Schenectady County

New Thai restaurant bringing the heat

If you like what you eat at the Pho Queen, they’ll teach you how to cook it. The new Thai restaurant
Naphalak 'Gaan' Fuino, owner of Pho Queen at 602 State St. in Schenectady holds a specialty dish called drunken noodles. A Vietnam native and a huge fan of noodles, Fuino plans to conduct cooking classes, starting April 10.
PHOTOGRAPHER:
Naphalak 'Gaan' Fuino, owner of Pho Queen at 602 State St. in Schenectady holds a specialty dish called drunken noodles. A Vietnam native and a huge fan of noodles, Fuino plans to conduct cooking classes, starting April 10.

If you like what you eat at the Pho Queen, they’ll teach you how to cook it.

The new Thai restaurant is planning to offer its first cooking class as it nears the anniversary of its first month in operation.

Owner Naphalak “Gaan” Fuino and chef Lom Xayvongsa are the entire staff of the restaurant at 602 State St. It takes its name from the Vietnamese word for “soup,” even though Fuino is Thai, Xayvongsa is Laotian, and the food they prepare is Thai with a Chinese influence.

“Pho” has better name recognition than “noodle soup,” Fuino laughs — “a lot of people know pho!”

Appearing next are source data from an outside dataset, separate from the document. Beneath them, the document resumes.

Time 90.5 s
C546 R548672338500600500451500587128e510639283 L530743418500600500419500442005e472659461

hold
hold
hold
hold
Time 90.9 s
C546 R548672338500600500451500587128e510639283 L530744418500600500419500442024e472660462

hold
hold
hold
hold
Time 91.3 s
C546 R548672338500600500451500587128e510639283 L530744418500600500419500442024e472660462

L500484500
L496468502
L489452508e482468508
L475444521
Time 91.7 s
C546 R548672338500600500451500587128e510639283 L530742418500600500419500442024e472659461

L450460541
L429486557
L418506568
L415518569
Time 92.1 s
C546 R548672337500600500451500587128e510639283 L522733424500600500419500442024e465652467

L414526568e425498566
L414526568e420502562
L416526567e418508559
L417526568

She said it’s her favorite food. “I am a noodle person. I could eat noodles all the time. I had a dream to have noodle soup when I started,” she said, but when it came time to design a menu, she realized “we have to have other things, too.”

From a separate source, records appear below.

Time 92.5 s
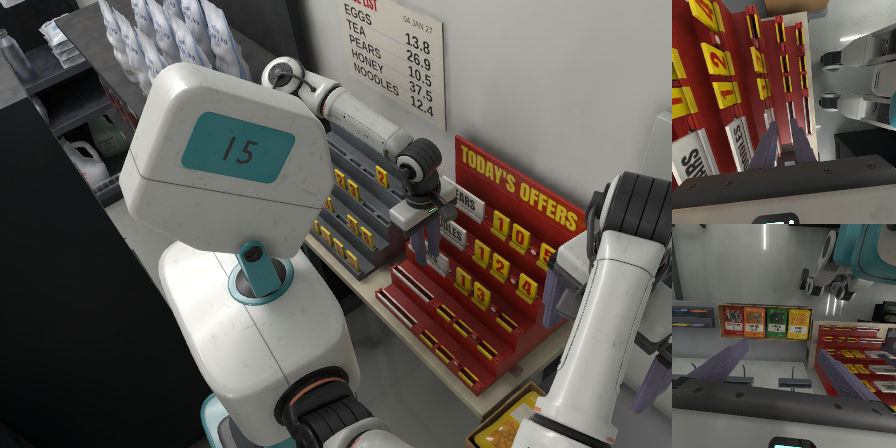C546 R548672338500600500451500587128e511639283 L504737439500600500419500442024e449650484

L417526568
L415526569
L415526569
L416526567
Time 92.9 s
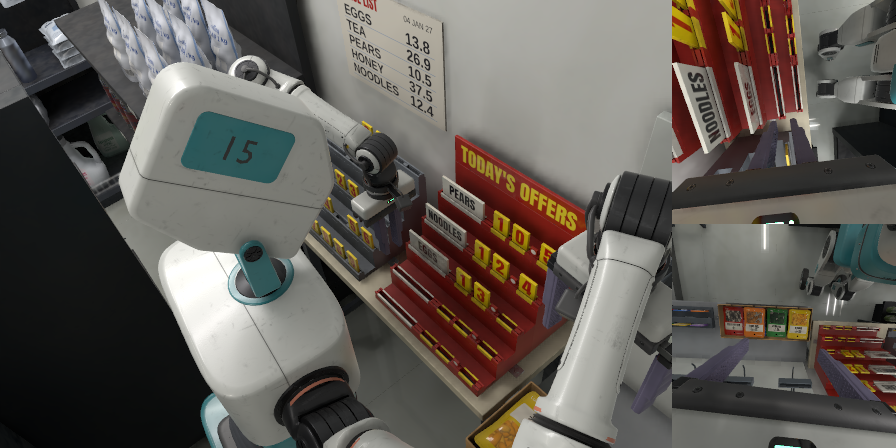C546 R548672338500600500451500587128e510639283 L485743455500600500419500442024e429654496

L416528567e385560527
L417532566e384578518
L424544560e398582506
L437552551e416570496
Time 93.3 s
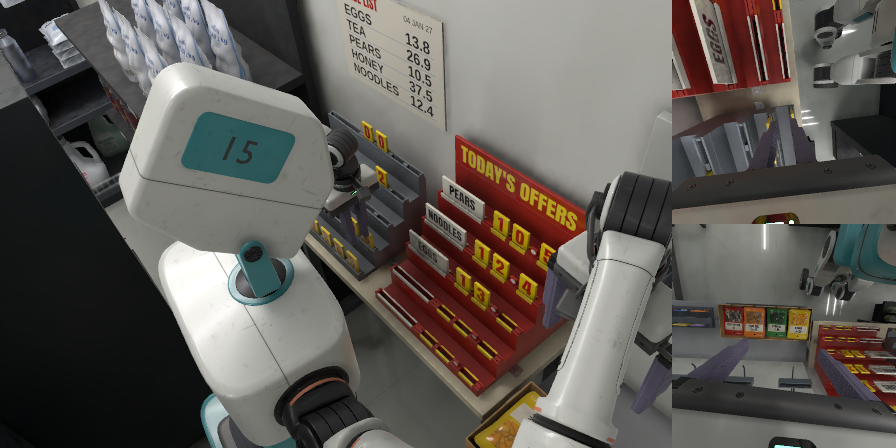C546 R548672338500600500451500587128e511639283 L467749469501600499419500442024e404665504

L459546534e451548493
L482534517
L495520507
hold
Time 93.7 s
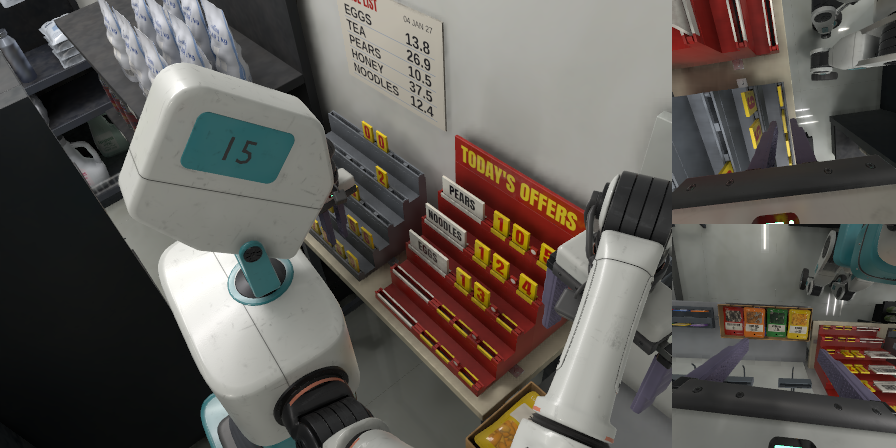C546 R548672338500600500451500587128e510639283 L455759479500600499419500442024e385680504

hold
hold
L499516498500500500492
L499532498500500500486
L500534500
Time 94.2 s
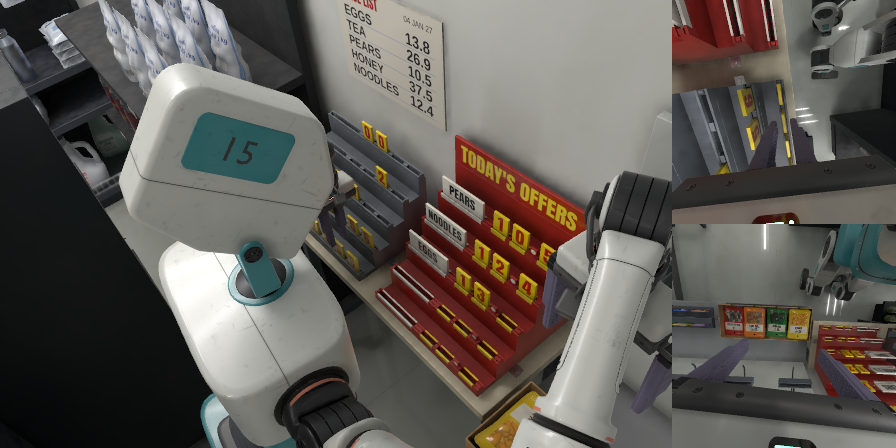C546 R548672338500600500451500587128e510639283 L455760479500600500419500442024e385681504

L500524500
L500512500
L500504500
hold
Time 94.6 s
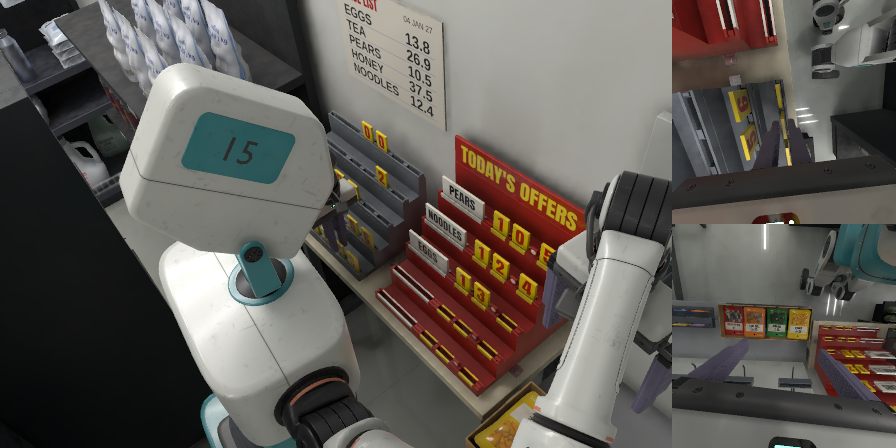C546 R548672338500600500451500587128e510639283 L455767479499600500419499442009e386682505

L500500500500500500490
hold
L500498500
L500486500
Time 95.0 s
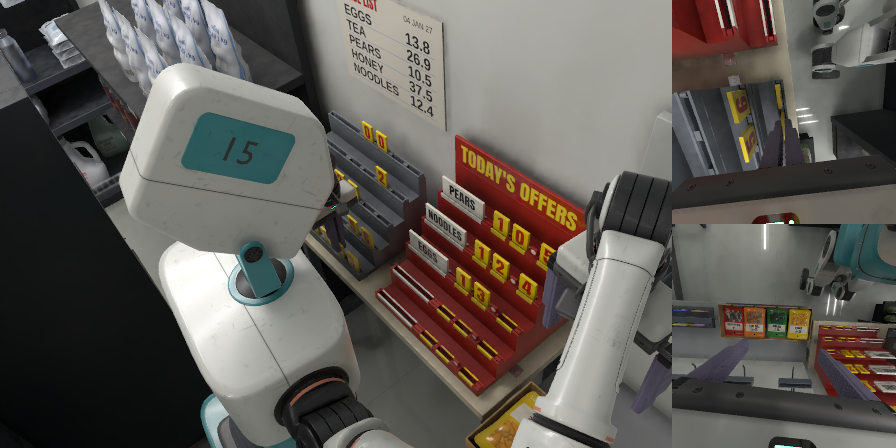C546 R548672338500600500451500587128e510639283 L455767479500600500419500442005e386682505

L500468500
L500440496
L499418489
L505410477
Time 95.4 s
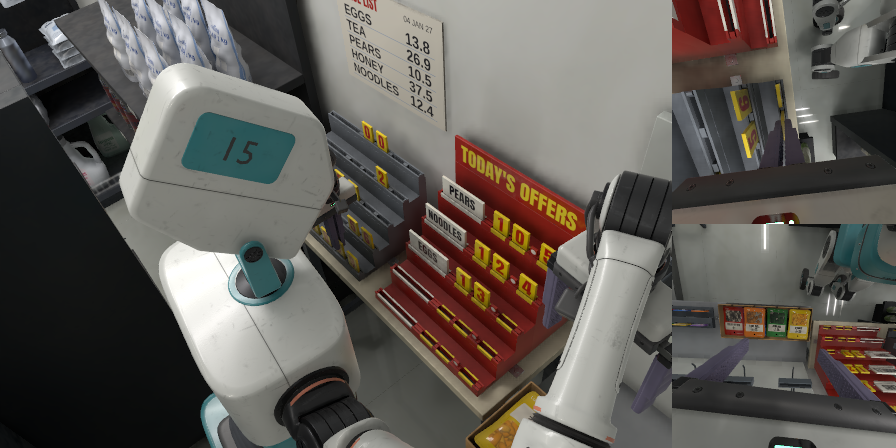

And so they do: a small but varied list of rice, meat and seafood dishes, with vegan and gluten-free options for those who desire them. There is no beer or wine, yet, but a license to serve has been requested.

Thai cuisine is known for spicy heat, and in fact Xayvongsa set a Gazette writer to coughing as he fried up a batch of drunken noodles Thursday. But Fuino said everything can be made mildly too, and she puts fiery condiments on the table for diners to boost the heat as they like.

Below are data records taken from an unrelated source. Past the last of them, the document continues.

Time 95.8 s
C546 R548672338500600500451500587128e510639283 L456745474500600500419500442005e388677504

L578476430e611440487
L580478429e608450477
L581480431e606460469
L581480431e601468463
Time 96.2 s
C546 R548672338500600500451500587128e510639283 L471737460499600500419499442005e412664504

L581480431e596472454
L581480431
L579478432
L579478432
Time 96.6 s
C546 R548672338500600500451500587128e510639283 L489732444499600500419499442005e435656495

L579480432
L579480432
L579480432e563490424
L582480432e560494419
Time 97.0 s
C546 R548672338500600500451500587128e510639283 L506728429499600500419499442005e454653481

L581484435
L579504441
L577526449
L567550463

Along with spice, Thai cuisine is noted for its depth and complexity — the curries alone come in a broad range of flavors, colors and ingredients, and they’re just the base for the rest of a dish. Fuino said even a roasted duck requires a bunch of ingredients. She hopes to demystify things a bit with her classes. “We are going to present Thai food,” she said, adding that she’d thought about doing classes in a school setting. “Now I don’t have to, I have my own kitchen.”

The first class will be Sunday, April 10. It is $45 per person and will last about 21⁄2 hours. To keep the class from getting too complex the first time out, the curriculum will be relatively simple: shrimp.

“We want them to learn the process of cooking,” Fuino said. “After that, we can eat.”

Fuino worked in the tourism industry in Thailand’s Hua Hin district before she immigrated to the United States 10 years ago with her husband, Daniel, a Slingerlands native. They settled here, and Fuino began taking college courses and working. Her last job for someone else was at Jasmine Thai, a restaurant on Broadway in Rotterdam.

Xayvongsa took a much longer route to Schenectady. He fled the Communist takeover in Laos, spent time in a Thai refugee camp, then made his way to France, the former colonial ruler of Laos. (He had studied French in college and had friends in France.) After five years, he immigrated to the United States to be closer to family members here. He was cooking in a Salt Lake City restaurant when a mutual friend introduced him to Fuino as she was laying the groundwork for Pho Queen.

The menu is a collaborative effort between the two.

“I came up with an idea with what I want,” Fuino said, “he’s the one that had to come up with the sauce.”

Fuino said she is off to a good start in her first month. She’s getting steady lunchtime traffic and trying to build the dinnertime traffic. She hopes to get on the radar of people coming downtown in the evening for entertainment.